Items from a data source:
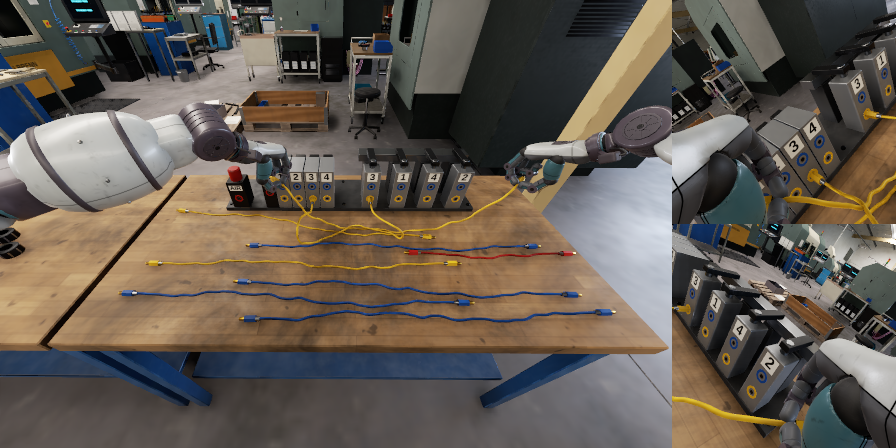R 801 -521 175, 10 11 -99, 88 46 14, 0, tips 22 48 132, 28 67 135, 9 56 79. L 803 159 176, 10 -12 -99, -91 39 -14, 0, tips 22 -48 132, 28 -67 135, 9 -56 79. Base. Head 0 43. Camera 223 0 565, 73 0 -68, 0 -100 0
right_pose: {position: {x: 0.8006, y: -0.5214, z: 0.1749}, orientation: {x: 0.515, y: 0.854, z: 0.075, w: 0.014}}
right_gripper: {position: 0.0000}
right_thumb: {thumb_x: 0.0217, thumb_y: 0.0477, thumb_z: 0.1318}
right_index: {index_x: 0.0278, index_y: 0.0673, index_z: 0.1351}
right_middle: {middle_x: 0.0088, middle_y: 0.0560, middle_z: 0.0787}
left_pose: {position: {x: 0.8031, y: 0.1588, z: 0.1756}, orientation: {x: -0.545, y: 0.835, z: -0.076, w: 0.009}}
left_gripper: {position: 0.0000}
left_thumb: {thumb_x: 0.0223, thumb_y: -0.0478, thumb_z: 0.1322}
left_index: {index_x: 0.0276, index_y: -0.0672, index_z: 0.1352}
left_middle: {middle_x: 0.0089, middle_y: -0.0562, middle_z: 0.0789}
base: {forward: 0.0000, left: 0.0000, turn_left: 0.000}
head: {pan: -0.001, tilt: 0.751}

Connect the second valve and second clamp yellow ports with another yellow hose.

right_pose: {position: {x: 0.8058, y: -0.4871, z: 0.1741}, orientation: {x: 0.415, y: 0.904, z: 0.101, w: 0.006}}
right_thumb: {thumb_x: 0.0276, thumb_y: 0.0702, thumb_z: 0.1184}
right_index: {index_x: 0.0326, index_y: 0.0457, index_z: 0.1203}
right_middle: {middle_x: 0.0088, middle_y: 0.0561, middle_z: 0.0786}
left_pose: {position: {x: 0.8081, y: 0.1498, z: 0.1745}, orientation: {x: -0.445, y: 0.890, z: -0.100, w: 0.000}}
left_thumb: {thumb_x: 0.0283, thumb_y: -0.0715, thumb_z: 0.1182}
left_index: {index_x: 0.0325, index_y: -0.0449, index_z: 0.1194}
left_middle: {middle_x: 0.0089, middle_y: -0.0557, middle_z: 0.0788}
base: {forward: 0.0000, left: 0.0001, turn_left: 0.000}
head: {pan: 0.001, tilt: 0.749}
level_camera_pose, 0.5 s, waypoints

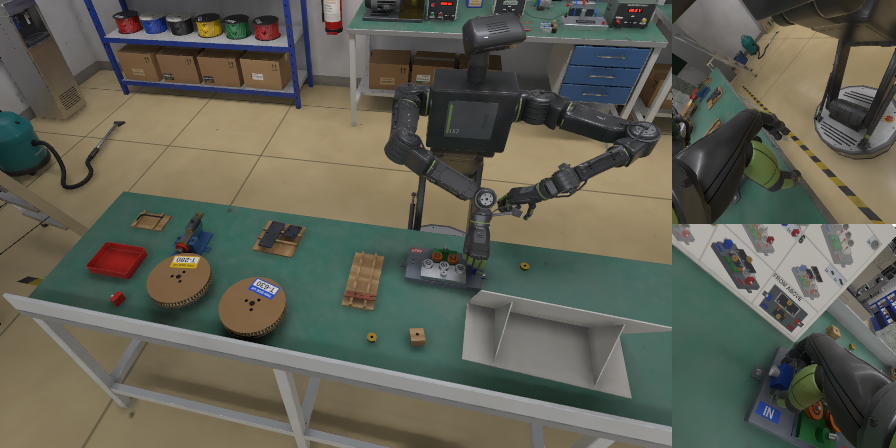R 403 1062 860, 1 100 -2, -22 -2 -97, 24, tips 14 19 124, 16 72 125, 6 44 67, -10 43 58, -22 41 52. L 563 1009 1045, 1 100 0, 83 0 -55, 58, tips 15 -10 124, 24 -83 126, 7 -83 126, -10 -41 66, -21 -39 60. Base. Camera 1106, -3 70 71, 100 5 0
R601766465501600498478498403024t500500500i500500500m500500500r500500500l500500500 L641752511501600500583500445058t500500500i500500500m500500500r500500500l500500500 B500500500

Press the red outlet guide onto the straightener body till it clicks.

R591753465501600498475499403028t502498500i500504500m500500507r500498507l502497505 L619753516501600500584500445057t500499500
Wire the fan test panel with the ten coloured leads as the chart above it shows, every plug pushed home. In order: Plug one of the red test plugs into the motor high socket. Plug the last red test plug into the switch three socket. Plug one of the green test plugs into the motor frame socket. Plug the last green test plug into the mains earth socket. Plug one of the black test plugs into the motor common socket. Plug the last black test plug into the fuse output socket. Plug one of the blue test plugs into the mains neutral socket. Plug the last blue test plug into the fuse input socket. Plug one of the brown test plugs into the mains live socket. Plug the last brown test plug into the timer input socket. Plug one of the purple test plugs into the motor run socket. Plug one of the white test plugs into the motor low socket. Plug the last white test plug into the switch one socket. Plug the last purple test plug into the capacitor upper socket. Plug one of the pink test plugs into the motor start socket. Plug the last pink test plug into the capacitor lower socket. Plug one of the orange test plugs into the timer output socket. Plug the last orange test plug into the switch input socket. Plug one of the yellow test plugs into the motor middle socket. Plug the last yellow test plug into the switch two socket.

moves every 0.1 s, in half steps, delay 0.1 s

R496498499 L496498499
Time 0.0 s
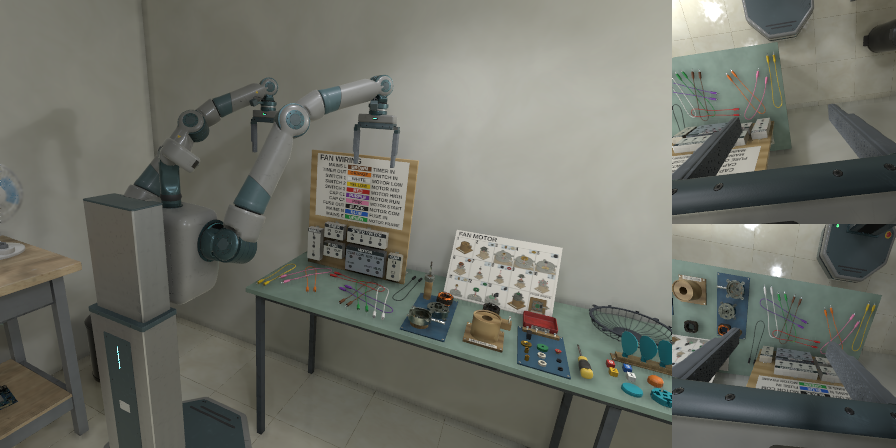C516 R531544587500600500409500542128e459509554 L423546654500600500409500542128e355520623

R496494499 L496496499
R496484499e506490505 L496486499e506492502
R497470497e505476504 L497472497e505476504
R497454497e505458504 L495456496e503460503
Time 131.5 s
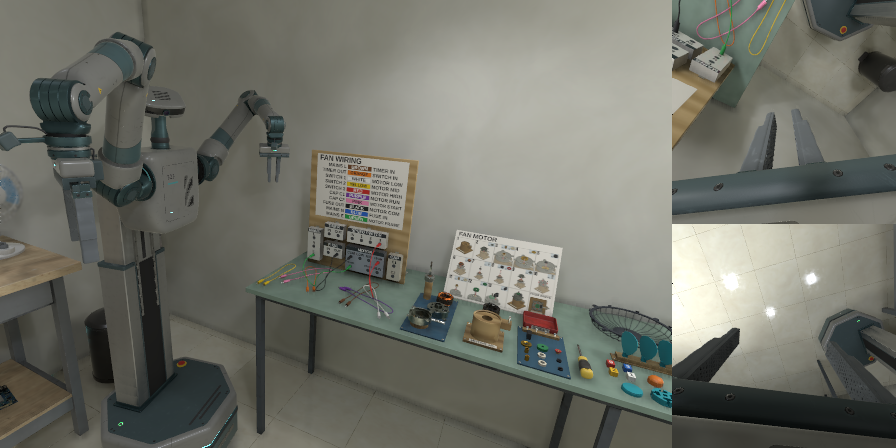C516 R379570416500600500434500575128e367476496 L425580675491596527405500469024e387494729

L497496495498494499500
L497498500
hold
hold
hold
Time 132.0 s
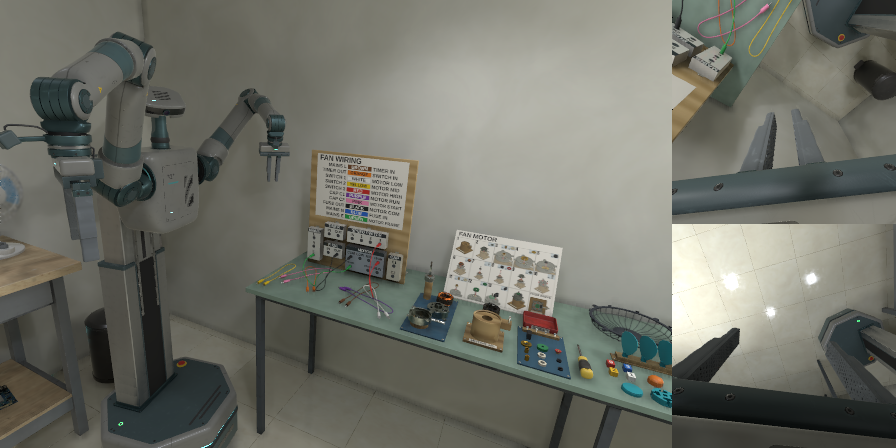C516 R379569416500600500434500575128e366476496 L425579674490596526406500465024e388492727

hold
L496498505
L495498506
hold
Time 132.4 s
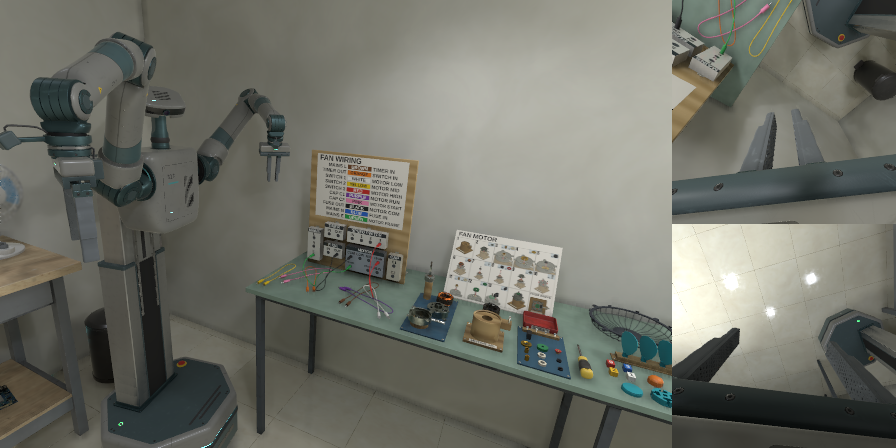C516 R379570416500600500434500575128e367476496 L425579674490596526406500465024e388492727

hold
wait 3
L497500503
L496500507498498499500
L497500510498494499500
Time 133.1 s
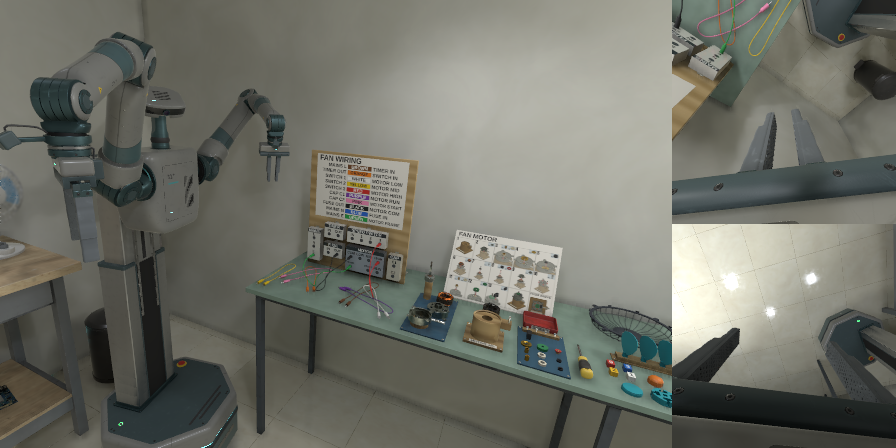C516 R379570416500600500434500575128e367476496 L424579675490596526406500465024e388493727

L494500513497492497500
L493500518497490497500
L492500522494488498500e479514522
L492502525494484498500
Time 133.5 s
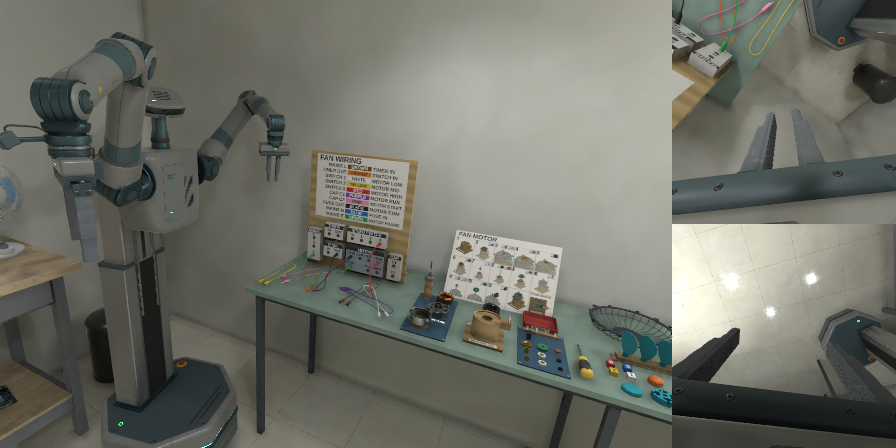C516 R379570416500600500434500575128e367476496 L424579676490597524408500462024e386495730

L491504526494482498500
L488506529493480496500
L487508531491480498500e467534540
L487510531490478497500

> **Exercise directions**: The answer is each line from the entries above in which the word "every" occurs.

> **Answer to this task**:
Wire the fan test panel with the ten coloured leads as the chart above it shows, every plug pushed home. In order: Plug one of the red test plugs into the motor high socket. Plug the last red test plug into the switch three socket. Plug one of the green test plugs into the motor frame socket. Plug the last green test plug into the mains earth socket. Plug one of the black test plugs into the motor common socket. Plug the last black test plug into the fuse output socket. Plug one of the blue test plugs into the mains neutral socket. Plug the last blue test plug into the fuse input socket. Plug one of the brown test plugs into the mains live socket. Plug the last brown test plug into the timer input socket. Plug one of the purple test plugs into the motor run socket. Plug one of the white test plugs into the motor low socket. Plug the last white test plug into the switch one socket. Plug the last purple test plug into the capacitor upper socket. Plug one of the pink test plugs into the motor start socket. Plug the last pink test plug into the capacitor lower socket. Plug one of the orange test plugs into the timer output socket. Plug the last orange test plug into the switch input socket. Plug one of the yellow test plugs into the motor middle socket. Plug the last yellow test plug into the switch two socket.
moves every 0.1 s, in half steps, delay 0.1 s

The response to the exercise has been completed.